05 March 2008

some of our recent work...

As I said in an earlier post, this past weekend we attended (and helped to host) a Diaconal Conference for the Northern European United Methodist Churches. [Diaconal work encompasses the work of the Deacon, which in the UMC most often means working to feed the hungry, visit the sick and imprisoned, assist the poor, etc... for an example look in the Bible in Acts chapter 6 when the church chose seven people to look after the needs of the brothers and sisters.] At the end of this meeting we drafted a statement that the Bishop's office will send to all the churches under his jurisdiction, and ask that it be read to those congregations. I thought I would post it here as well...

Humility, Mercy, and Justice: a call for holistic ministry in every community

Poverty affects all of our communities, whether we encounter a poverty of physical resources or a poverty of tenuous connections.

We, representatives from the Nordic and Baltic area of the United Methodist Church and its institutions, gathered in Latvia in March 2008 to share from our stories – our joys and our challenges – in ministry, specifically in the areas related to children and vulnerable families.

We acknowledge that poverty results from scarcity – whether a lack of physical resources, a lack of spiritual formation, or a lack of emotional nurture – and this poverty affects all of our communities.

We believe that our rich Biblical heritage and our Wesleyan theological and spiritual tradition challenge our lives, congregations, and ministries to act justly, love mercy, and walk humbly (cf. Micah 6:8) among the children and the vulnerable both within our immediate milieux and throughout the entire world.

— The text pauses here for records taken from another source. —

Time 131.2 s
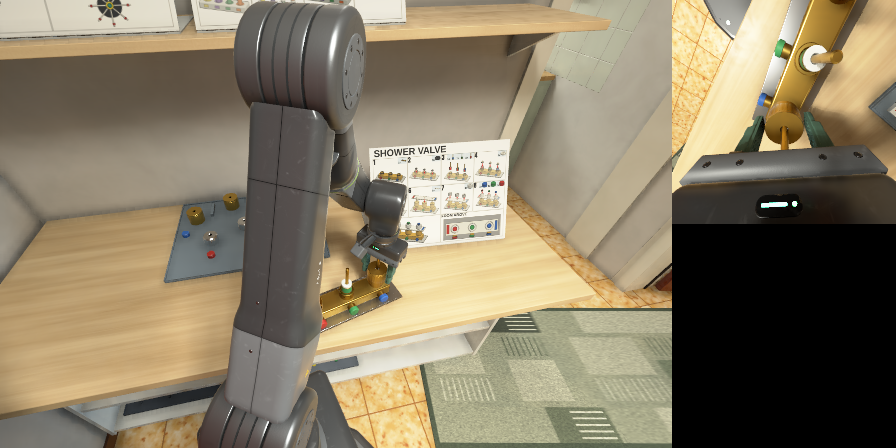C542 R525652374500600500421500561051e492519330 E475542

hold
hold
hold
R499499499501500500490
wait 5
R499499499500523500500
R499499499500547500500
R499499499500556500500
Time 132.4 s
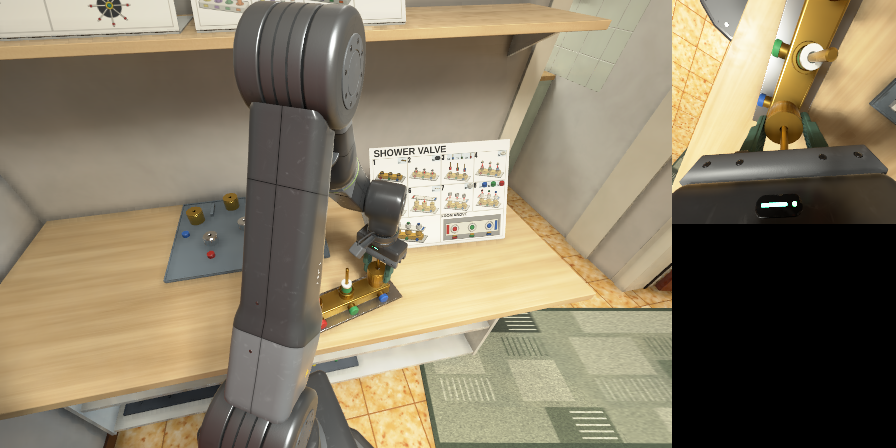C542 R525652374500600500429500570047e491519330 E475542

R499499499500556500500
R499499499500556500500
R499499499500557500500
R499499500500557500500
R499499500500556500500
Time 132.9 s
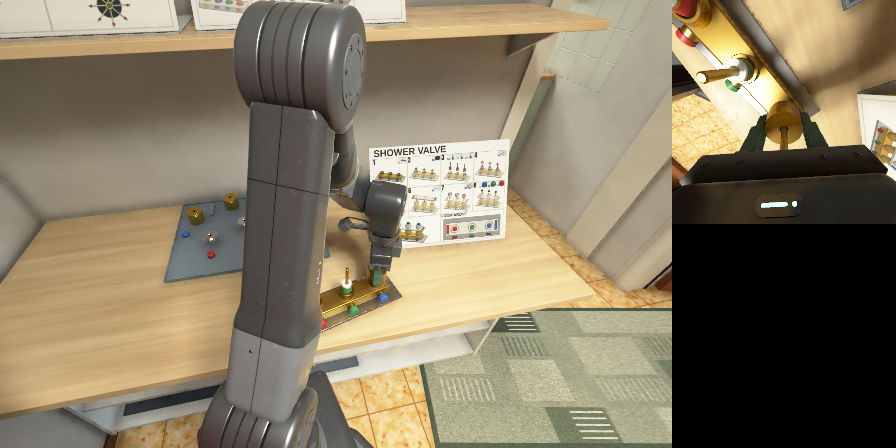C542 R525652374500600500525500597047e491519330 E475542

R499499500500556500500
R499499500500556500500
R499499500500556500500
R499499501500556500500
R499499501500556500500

In the Sermon on the Mount, Jesus reminds us that the Kingdom of God is open to all persons, including the child, the outcast, the enemy, and the vulnerable.

We encourage Acts of Piety (celebrating the sacraments and participating in the life of worship) and Acts of Mercy (meeting immediate and tangible physical, spiritual, and emotional needs), yet we also acknowledge that these two remain incomplete without Acts of Justice (cf. James 2:14-17).

In our Wesleyan tradition, salvation involves the work of reconciling humanity’s broken relationship with God, and salvation in Wesleyan tradition also means that those who engage in Acts of Piety, Acts of Mercy, and Acts of Justice participate in God’s holy and salvific work of healing the world.

To this end, we would want to challenge our Methodist brothers and sisters, as individuals and as congregations, to engage in dialogue (Christian conferencing) around our Social Principles in order to see the children and vulnerable anew and to hear a fresh challenge of engaging the unjust social structures that adversely affect the children and vulnerable throughout God’s creation.